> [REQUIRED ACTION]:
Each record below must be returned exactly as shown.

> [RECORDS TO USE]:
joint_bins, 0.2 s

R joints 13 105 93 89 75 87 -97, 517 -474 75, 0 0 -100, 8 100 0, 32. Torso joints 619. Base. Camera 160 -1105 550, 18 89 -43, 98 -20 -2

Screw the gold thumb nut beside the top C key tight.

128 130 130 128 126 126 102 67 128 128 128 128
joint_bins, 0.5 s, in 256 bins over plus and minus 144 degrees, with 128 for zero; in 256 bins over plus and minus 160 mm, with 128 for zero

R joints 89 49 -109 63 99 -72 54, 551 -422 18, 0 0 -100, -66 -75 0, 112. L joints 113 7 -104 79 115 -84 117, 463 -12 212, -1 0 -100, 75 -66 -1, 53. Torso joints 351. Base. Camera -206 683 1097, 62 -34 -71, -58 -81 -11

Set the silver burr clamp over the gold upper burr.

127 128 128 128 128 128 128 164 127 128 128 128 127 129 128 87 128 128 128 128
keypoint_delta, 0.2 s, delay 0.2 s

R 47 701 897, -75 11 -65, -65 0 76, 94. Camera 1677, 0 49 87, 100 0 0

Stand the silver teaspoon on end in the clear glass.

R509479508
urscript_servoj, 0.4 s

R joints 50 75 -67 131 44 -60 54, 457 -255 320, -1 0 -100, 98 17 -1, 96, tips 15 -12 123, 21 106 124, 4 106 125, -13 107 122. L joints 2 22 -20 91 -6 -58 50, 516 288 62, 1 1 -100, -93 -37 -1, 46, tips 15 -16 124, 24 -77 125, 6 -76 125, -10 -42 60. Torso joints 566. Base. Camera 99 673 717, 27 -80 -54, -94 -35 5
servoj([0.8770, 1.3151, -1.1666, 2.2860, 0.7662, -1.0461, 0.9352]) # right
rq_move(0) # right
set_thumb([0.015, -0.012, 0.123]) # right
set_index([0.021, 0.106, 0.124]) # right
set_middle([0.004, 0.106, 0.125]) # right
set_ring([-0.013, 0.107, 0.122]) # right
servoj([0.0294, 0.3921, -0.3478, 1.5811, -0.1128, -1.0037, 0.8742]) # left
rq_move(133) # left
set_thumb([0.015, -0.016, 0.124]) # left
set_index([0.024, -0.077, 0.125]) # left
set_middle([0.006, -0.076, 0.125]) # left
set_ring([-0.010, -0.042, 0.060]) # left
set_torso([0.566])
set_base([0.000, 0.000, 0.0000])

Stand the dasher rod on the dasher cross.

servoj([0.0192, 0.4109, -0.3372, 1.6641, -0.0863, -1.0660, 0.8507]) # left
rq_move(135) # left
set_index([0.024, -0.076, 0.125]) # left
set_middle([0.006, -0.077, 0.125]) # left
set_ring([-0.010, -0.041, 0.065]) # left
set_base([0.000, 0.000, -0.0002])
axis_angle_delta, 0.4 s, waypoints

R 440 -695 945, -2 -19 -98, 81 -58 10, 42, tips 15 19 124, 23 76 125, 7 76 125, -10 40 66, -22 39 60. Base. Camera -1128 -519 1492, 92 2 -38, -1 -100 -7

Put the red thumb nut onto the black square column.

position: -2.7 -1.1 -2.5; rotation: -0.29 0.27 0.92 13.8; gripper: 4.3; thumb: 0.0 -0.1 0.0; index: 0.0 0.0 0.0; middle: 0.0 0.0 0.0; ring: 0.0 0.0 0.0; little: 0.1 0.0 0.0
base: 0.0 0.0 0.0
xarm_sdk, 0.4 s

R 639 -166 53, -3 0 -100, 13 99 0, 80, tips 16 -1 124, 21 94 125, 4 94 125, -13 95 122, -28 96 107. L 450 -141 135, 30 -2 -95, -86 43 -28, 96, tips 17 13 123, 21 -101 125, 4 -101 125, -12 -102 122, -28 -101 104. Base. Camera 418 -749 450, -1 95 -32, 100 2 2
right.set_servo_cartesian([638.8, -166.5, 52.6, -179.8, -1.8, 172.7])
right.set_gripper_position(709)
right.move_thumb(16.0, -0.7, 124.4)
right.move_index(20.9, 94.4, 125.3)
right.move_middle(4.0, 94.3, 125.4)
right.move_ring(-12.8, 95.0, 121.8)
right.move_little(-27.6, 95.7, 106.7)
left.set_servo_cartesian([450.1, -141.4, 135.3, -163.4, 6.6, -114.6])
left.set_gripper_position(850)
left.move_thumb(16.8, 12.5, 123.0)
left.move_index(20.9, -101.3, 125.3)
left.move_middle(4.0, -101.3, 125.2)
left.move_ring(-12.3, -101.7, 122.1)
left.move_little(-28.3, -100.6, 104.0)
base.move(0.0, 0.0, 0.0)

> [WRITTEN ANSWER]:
joint_bins, 0.2 s

R joints 13 105 93 89 75 87 -97, 517 -474 75, 0 0 -100, 8 100 0, 32. Torso joints 619. Base. Camera 160 -1105 550, 18 89 -43, 98 -20 -2

Screw the gold thumb nut beside the top C key tight.

128 130 130 128 126 126 102 67 128 128 128 128
joint_bins, 0.5 s, in 256 bins over plus and minus 144 degrees, with 128 for zero; in 256 bins over plus and minus 160 mm, with 128 for zero

R joints 89 49 -109 63 99 -72 54, 551 -422 18, 0 0 -100, -66 -75 0, 112. L joints 113 7 -104 79 115 -84 117, 463 -12 212, -1 0 -100, 75 -66 -1, 53. Torso joints 351. Base. Camera -206 683 1097, 62 -34 -71, -58 -81 -11

Set the silver burr clamp over the gold upper burr.

127 128 128 128 128 128 128 164 127 128 128 128 127 129 128 87 128 128 128 128
keypoint_delta, 0.2 s, delay 0.2 s

R 47 701 897, -75 11 -65, -65 0 76, 94. Camera 1677, 0 49 87, 100 0 0

Stand the silver teaspoon on end in the clear glass.

R509479508
urscript_servoj, 0.4 s

R joints 50 75 -67 131 44 -60 54, 457 -255 320, -1 0 -100, 98 17 -1, 96, tips 15 -12 123, 21 106 124, 4 106 125, -13 107 122. L joints 2 22 -20 91 -6 -58 50, 516 288 62, 1 1 -100, -93 -37 -1, 46, tips 15 -16 124, 24 -77 125, 6 -76 125, -10 -42 60. Torso joints 566. Base. Camera 99 673 717, 27 -80 -54, -94 -35 5
servoj([0.8770, 1.3151, -1.1666, 2.2860, 0.7662, -1.0461, 0.9352]) # right
rq_move(0) # right
set_thumb([0.015, -0.012, 0.123]) # right
set_index([0.021, 0.106, 0.124]) # right
set_middle([0.004, 0.106, 0.125]) # right
set_ring([-0.013, 0.107, 0.122]) # right
servoj([0.0294, 0.3921, -0.3478, 1.5811, -0.1128, -1.0037, 0.8742]) # left
rq_move(133) # left
set_thumb([0.015, -0.016, 0.124]) # left
set_index([0.024, -0.077, 0.125]) # left
set_middle([0.006, -0.076, 0.125]) # left
set_ring([-0.010, -0.042, 0.060]) # left
set_torso([0.566])
set_base([0.000, 0.000, 0.0000])

Stand the dasher rod on the dasher cross.

servoj([0.0192, 0.4109, -0.3372, 1.6641, -0.0863, -1.0660, 0.8507]) # left
rq_move(135) # left
set_index([0.024, -0.076, 0.125]) # left
set_middle([0.006, -0.077, 0.125]) # left
set_ring([-0.010, -0.041, 0.065]) # left
set_base([0.000, 0.000, -0.0002])
axis_angle_delta, 0.4 s, waypoints

R 440 -695 945, -2 -19 -98, 81 -58 10, 42, tips 15 19 124, 23 76 125, 7 76 125, -10 40 66, -22 39 60. Base. Camera -1128 -519 1492, 92 2 -38, -1 -100 -7

Put the red thumb nut onto the black square column.

position: -2.7 -1.1 -2.5; rotation: -0.29 0.27 0.92 13.8; gripper: 4.3; thumb: 0.0 -0.1 0.0; index: 0.0 0.0 0.0; middle: 0.0 0.0 0.0; ring: 0.0 0.0 0.0; little: 0.1 0.0 0.0
base: 0.0 0.0 0.0
xarm_sdk, 0.4 s

R 639 -166 53, -3 0 -100, 13 99 0, 80, tips 16 -1 124, 21 94 125, 4 94 125, -13 95 122, -28 96 107. L 450 -141 135, 30 -2 -95, -86 43 -28, 96, tips 17 13 123, 21 -101 125, 4 -101 125, -12 -102 122, -28 -101 104. Base. Camera 418 -749 450, -1 95 -32, 100 2 2
right.set_servo_cartesian([638.8, -166.5, 52.6, -179.8, -1.8, 172.7])
right.set_gripper_position(709)
right.move_thumb(16.0, -0.7, 124.4)
right.move_index(20.9, 94.4, 125.3)
right.move_middle(4.0, 94.3, 125.4)
right.move_ring(-12.8, 95.0, 121.8)
right.move_little(-27.6, 95.7, 106.7)
left.set_servo_cartesian([450.1, -141.4, 135.3, -163.4, 6.6, -114.6])
left.set_gripper_position(850)
left.move_thumb(16.8, 12.5, 123.0)
left.move_index(20.9, -101.3, 125.3)
left.move_middle(4.0, -101.3, 125.2)
left.move_ring(-12.3, -101.7, 122.1)
left.move_little(-28.3, -100.6, 104.0)
base.move(0.0, 0.0, 0.0)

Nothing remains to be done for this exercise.